Calculating Laurent series of complex functions

[MatinSAR]

Homework Statement

Calculate laurent series of following function.

Relevant Equations

series expansion formulas.

1. $f(z)=\dfrac {\sin z}{z- \pi}$ at $z=\pi$ : $$ \dfrac {\sin z}{z- \pi}=\dfrac {\sin(\pi +z- \pi)}{z- \pi}=\dfrac {- \sin(z- \pi)}{z- \pi}=\dfrac {-1}{z- \pi} \sum_{n=0}^\infty \dfrac {(-1)^n (z- \pi)^{2n}}{(2n+1)!}$$My answer has extra $\dfrac {-1}{z- \pi}$ according to a calculator. Am I wrong?
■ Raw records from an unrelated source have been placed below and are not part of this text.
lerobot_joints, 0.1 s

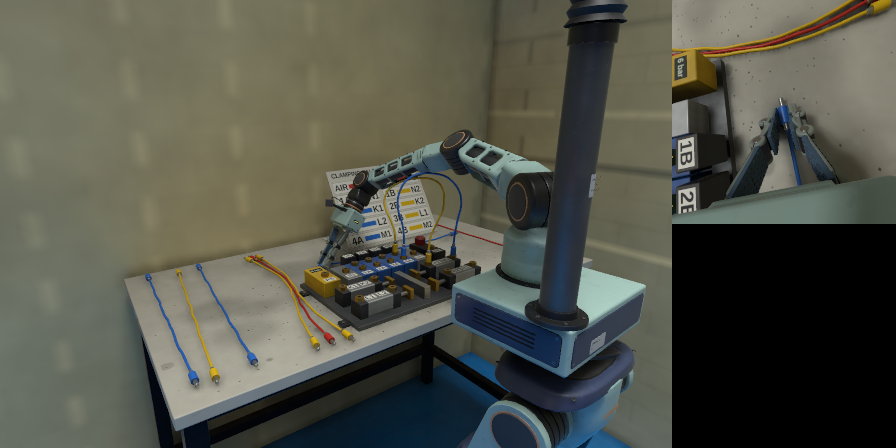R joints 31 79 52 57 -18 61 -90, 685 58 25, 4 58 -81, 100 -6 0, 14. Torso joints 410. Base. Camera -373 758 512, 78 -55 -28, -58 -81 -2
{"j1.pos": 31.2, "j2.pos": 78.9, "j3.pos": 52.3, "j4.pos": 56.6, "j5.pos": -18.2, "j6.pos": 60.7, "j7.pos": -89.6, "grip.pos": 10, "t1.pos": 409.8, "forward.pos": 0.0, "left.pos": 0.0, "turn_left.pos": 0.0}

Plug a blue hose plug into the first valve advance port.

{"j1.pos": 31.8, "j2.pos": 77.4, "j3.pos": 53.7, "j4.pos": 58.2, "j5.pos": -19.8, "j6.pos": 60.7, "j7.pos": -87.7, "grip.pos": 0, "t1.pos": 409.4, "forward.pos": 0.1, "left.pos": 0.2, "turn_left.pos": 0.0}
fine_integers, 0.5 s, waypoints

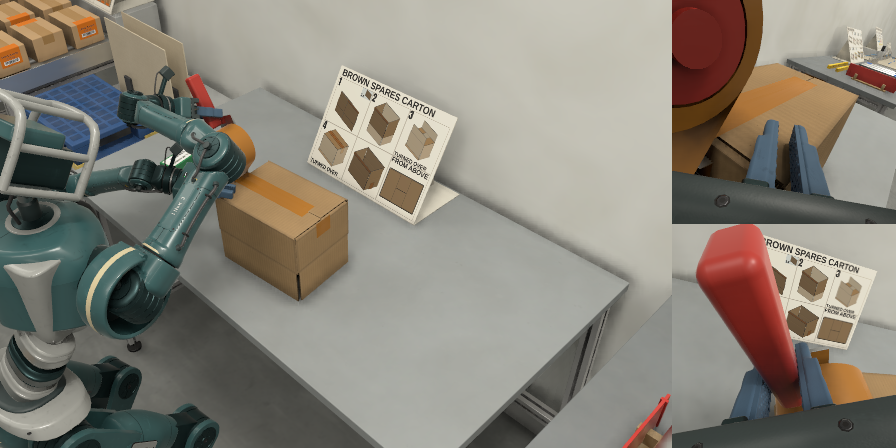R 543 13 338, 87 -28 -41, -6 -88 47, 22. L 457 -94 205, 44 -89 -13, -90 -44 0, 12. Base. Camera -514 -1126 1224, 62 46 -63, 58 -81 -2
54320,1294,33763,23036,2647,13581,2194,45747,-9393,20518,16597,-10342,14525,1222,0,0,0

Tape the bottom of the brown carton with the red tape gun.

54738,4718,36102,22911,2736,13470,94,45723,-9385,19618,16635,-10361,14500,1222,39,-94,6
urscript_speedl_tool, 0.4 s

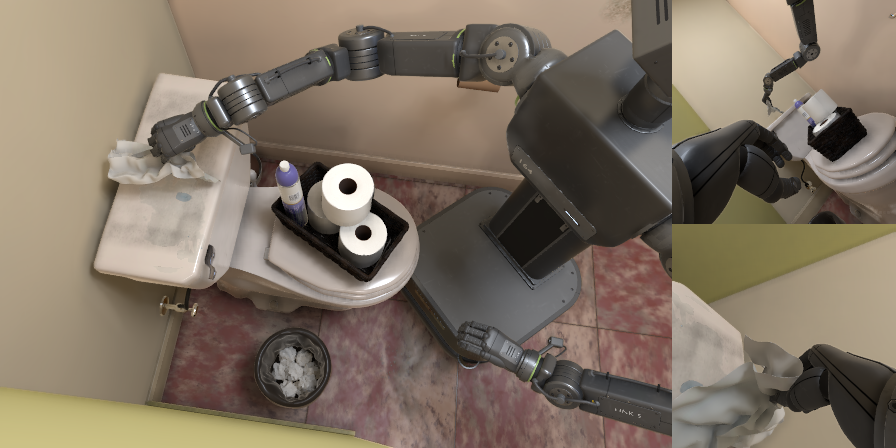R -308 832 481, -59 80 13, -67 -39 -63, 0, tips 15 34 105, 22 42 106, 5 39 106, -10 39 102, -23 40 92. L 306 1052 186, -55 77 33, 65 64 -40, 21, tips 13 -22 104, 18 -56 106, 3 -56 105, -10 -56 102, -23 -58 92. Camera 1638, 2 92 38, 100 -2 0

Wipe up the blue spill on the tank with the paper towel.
2. Find the residue of $f(z)=\dfrac {\sin z} {z^4}$ at $z=0$ :
I wrote laurent series ot this. It doesn't have $1/z$. I think the residue is $0$. Is it it true?

3. Calculate the residue of the $f(z)=z^2 \sin \dfrac {1}{z+1}$ at its singular points.
I'm not sure what should I do. Should I expand both $z^2$ and $\sin \dfrac {1}{z+1}$ at $z=-1$?
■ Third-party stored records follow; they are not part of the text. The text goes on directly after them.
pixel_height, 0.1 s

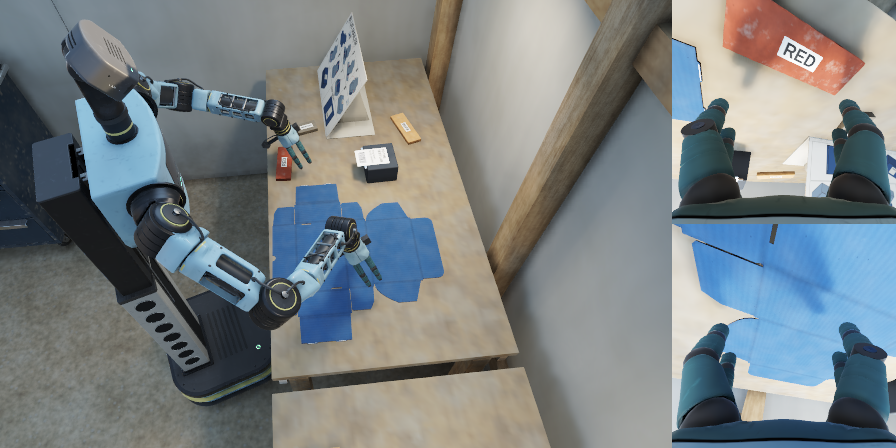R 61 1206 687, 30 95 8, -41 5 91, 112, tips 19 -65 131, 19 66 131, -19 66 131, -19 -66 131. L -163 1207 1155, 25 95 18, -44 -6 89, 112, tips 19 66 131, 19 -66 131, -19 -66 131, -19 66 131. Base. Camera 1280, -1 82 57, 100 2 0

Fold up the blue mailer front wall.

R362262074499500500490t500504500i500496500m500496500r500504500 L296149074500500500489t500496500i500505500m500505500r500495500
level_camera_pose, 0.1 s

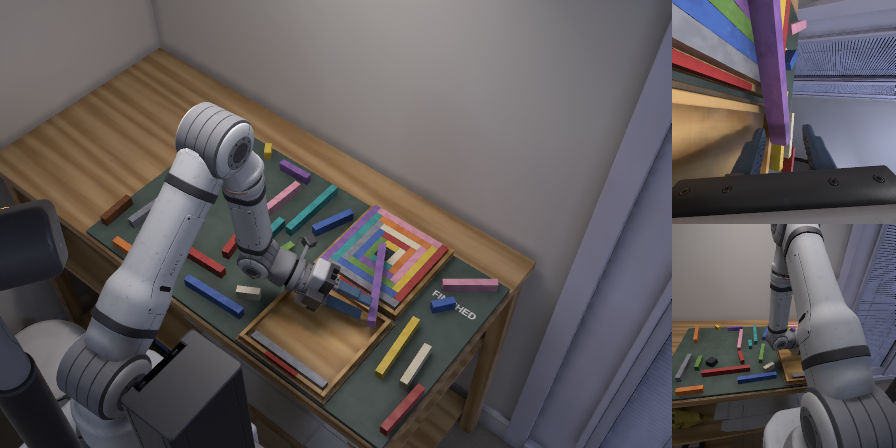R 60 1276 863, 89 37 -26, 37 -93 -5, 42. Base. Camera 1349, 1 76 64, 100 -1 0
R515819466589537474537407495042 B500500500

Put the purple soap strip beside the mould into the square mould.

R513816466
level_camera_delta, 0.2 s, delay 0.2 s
Any help would be appreciated.

 

[Orodruin]

1. The sine expansion should have $(z-\pi)^{2n+1}$, not $(z-\pi)^{2n}$

2. No. The sine has all odd $z$ in the expansion so in particular the $z^3$ term from the sine becomes a 1/z term when divided by $z^4$.

 

[MatinSAR]

1. The sine expansion should have $(z-\pi)^{2n+1}$, not $(z-\pi)^{2n}$

It's clear now.

2. No. The sine has all odd $z$ in the expansion so in particular the $z^3$ term from the sine becomes a 1/z term when divided by $z^4$.

There should be a mistake in my expansion. I will try again.


Thank you for your time.

 

[MatinSAR]

1. The sine expansion should have $(z-\pi)^{2n+1}$, not $(z-\pi)^{2n}$

2. No. The sine has all odd $z$ in the expansion so in particular the $z^3$ term from the sine becomes a 1/z term when divided by $z^4$.

$$ f(z) = \dfrac{\sin(z)}{z^4} = \dfrac{z - \dfrac{z^3}{3!} + \dfrac{z^5}{5!} - \dfrac{z^7}{7!} + \cdots}{z^4} $$Therefore, the residue of $f(z) = \frac{\sin(z)}{z^4}$ at $z = 0$ is $-\frac{1}{6}$. Thank you for your help.